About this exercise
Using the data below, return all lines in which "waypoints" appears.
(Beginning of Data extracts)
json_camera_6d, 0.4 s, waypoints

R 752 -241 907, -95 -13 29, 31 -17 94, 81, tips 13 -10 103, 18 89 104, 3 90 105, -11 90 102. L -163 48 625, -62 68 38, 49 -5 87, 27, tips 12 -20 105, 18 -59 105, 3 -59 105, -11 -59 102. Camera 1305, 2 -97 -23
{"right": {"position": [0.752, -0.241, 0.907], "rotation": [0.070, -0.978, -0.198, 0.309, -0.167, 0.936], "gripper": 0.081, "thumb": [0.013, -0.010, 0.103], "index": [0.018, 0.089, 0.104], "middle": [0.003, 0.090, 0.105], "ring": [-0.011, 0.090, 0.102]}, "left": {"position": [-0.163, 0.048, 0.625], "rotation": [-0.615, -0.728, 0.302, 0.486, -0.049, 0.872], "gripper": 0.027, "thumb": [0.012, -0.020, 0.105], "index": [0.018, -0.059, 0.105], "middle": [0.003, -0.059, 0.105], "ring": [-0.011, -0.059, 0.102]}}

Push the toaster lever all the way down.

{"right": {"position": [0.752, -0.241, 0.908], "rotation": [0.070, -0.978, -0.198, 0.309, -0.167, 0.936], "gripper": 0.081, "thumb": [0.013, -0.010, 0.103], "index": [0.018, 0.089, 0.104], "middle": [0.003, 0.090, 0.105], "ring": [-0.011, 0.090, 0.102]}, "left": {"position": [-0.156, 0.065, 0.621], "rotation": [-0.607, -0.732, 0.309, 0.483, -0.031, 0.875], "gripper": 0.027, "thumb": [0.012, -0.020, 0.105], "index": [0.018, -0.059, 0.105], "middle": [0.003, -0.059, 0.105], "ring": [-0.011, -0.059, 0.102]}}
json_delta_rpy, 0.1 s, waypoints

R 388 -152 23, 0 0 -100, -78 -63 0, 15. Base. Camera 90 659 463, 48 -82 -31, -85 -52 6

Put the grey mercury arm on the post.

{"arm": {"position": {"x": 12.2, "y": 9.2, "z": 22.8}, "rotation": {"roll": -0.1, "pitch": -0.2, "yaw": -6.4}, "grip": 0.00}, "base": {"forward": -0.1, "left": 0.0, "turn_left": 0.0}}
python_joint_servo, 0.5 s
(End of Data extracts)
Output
json_camera_6d, 0.4 s, waypoints
json_delta_rpy, 0.1 s, waypoints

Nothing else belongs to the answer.